僕は大雨から人々を救いたいと心のサイコロを振った。出たサイコロの目は・・・。


「地上に降り注いだ雨を天に返す、水返し!」


逆流を始めた。地上に降り注いだ大量の雨が空に向かって登っていく。


「水が!? 水が空に上がっていく!?」

「なんだ!? 何が起こっているんだ!?」

「こんな光景・・・見たことが無い!?」

「虹だ! 虹が出てるぞ!」

「きれい。」

「きっと神様に願いが届いたんだ!? ありがとう! 神様!」

「ははは、神様は僕のお父さんだから。」


人々は奇跡を見ていた。神でなければ起こせないような奇跡を目の当たりしている。しかし、奇跡を起こしたのは神ではない。さいぴょんである。


「クックックッ!? 忌々しい、さいぴょんめ!? 生みの親に歯向かうとは・・・許せん!」

「いいじゃないか。さいぴょんは、おまえのかわいい息子だろうが。」

「嫌だ!? 俺が1番じゃないきゃ!?」

「わがままだな。」

「だって、神だもの。」

「可愛く言うな。」

「あは!」


これでも俺は神なのだ。神が自ら生み出した息子に負けることがあってはいけないのだ。神は絶対でなければならないのだ。


「まさか俺が悪役になろうとは・・・いいだろう。神の特権を使い極悪非道の限りを尽くし、我が息子を倒し、俺が1番だと証明しよう!」

「自己中、サイコパス、他人を思いやれ。」

「いやあ、面白くなってきたな。神を悪役にすれば、人間に試練を与えるなど雑作もないこと。どうして今まで気づかなかったんだ。俺のバカバカ。」

「おまえ、神じゃなかったら、生きていけないと思うわ。」

「俺を神に産んでくれてありがとう。神様。」

「神様は、おまえだ。」

「あは! そうでした。」


ということで俺の方針は決まった。決心した俺の顔つきはイキイキとしていた。これから何をするのかも決まった。
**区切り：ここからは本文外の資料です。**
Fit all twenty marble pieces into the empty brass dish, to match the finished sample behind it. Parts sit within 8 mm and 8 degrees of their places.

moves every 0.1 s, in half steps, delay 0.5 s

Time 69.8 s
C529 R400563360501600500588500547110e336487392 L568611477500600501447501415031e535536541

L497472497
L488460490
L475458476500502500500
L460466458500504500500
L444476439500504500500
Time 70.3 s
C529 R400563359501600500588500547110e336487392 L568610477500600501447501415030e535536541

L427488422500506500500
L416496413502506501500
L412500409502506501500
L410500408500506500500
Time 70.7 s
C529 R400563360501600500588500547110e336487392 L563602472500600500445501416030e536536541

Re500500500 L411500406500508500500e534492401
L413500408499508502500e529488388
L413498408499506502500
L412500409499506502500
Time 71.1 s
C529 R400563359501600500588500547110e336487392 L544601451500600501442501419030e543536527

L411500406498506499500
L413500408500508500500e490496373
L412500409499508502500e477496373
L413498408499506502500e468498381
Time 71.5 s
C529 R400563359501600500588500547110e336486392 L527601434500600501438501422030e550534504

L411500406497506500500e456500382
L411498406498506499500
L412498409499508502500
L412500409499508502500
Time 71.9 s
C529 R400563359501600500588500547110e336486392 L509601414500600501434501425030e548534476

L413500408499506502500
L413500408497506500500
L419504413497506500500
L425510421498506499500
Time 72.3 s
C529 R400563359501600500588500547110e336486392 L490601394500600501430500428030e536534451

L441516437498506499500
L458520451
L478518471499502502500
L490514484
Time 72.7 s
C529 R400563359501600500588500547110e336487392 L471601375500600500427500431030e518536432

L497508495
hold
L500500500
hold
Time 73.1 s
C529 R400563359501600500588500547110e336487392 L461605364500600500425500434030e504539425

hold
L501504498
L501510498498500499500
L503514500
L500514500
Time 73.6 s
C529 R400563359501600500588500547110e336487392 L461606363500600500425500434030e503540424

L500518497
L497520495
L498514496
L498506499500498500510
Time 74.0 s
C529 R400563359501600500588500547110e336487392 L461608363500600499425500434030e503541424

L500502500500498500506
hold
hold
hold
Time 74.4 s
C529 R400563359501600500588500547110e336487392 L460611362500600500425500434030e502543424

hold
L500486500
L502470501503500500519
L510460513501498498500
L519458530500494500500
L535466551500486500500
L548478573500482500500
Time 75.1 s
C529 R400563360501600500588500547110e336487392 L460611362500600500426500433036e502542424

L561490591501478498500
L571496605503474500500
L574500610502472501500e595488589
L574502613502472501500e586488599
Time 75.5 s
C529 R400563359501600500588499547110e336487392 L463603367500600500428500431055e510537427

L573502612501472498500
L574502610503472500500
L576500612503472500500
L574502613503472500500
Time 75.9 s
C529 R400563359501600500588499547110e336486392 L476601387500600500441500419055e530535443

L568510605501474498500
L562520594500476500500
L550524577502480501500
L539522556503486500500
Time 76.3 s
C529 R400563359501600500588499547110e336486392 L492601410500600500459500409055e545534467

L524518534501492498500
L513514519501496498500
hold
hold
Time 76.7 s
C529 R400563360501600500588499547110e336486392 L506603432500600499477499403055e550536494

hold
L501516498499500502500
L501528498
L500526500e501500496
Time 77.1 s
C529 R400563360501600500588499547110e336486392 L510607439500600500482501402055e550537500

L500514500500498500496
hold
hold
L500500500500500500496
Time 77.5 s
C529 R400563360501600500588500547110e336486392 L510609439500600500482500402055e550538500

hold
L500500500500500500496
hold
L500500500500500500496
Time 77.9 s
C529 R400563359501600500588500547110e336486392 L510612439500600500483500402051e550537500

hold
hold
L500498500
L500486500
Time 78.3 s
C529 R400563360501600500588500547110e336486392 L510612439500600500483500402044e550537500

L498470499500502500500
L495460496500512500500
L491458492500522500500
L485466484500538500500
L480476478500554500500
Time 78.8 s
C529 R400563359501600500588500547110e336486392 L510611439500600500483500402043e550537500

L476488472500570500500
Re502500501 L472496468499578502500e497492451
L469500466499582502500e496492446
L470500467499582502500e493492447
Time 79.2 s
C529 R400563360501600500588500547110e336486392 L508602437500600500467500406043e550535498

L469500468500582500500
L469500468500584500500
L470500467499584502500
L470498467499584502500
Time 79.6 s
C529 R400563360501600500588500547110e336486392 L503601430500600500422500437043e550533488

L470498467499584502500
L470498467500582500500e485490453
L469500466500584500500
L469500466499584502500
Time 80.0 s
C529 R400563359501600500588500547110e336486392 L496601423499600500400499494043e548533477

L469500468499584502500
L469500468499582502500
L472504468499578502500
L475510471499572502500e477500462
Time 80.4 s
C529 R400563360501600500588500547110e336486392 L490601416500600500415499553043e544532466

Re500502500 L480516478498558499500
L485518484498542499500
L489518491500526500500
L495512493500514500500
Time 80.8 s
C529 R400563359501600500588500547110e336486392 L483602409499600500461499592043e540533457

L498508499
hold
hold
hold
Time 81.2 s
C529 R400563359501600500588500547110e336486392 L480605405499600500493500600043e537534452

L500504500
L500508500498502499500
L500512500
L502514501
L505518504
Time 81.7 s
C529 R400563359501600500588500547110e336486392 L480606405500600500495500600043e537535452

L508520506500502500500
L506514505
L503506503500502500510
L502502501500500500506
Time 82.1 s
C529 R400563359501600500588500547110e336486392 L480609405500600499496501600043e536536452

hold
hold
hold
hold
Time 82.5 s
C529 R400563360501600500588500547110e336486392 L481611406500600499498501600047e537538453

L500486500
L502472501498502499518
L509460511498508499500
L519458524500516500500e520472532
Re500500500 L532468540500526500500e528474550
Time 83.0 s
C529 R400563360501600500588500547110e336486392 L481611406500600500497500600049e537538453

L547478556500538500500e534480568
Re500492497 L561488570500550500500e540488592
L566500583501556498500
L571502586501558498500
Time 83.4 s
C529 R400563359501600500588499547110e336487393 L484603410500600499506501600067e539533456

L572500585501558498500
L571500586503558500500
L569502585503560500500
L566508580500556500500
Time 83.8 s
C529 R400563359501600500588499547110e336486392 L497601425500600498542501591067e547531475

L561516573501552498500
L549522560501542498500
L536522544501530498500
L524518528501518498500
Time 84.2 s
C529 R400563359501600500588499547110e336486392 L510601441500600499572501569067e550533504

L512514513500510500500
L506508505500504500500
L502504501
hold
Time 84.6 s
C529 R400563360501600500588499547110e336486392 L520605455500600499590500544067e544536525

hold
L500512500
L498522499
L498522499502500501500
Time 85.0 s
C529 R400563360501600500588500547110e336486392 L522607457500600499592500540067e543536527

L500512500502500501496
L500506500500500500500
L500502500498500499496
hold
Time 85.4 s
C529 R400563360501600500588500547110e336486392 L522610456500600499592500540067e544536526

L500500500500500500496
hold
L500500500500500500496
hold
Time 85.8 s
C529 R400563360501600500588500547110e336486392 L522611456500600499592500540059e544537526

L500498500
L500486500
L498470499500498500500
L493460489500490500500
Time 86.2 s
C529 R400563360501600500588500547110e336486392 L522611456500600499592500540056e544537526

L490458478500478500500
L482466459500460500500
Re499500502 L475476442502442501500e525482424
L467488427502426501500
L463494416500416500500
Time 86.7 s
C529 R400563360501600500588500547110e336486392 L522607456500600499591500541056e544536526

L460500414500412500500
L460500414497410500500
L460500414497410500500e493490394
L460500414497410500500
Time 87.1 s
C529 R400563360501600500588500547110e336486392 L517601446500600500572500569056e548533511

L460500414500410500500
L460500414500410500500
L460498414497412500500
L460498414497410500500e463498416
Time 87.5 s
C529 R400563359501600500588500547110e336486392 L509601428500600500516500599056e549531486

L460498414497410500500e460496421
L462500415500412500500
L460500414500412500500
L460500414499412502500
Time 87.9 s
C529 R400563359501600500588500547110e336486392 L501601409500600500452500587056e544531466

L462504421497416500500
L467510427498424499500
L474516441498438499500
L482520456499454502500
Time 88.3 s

「いくぞ! くまぴょん! 俺のサイコロを取り戻す!」

「なんで私まで!?」

「いいだろう!? 友達なんだから!?」

「はいはい。しょうがない。一緒に行けばいいんでしょう。」

「ありがとう!」


こうして、俺とくまぴょんは、生意気なさいぴょんからサイコロを取り戻すために動き始めた。


「どうです? さいぴょんさんの水芸を見て、ショッピングモールの壁面には滝のように水が流れる作りにしてみました。」

「おお! 素晴らしい!」

「きれいだ!」

「あ!? 虹も出てる!?」

「ありがとうございます。これもみなさんのおかげです。」

「やめて下さい。大雨が降って、みんなが諦めかけた時に、奇跡を起こしてくれたのは、さいぴょんさんじゃありませんか。みんな、さいぴょんさんに感謝しているんだから。」

「そうだ! そうだ!」

「ありがとう! さいぴょん!」

「さいぴょん! さいぴょん!」

「万歳! 万歳!」

「や、やめて下さい!? 照れます。」

「はっははは!」


ショッピングモールのイチの町とニの町を結ぶ通路の商店街ができた。この世界で初めての屋根付き3階建てのショッピングモールが完成した。特に完成式典をしている訳ではないが、多くの人々が集まっていた。後はニの町にお城を築くだけである。


「喜ぶのは、そこまでだ!」


その時、空に暗雲が立ち込め、黒い雲の隙間から光が地上に降り注ぐ。その光の中から二つの影が現れる。


つづく。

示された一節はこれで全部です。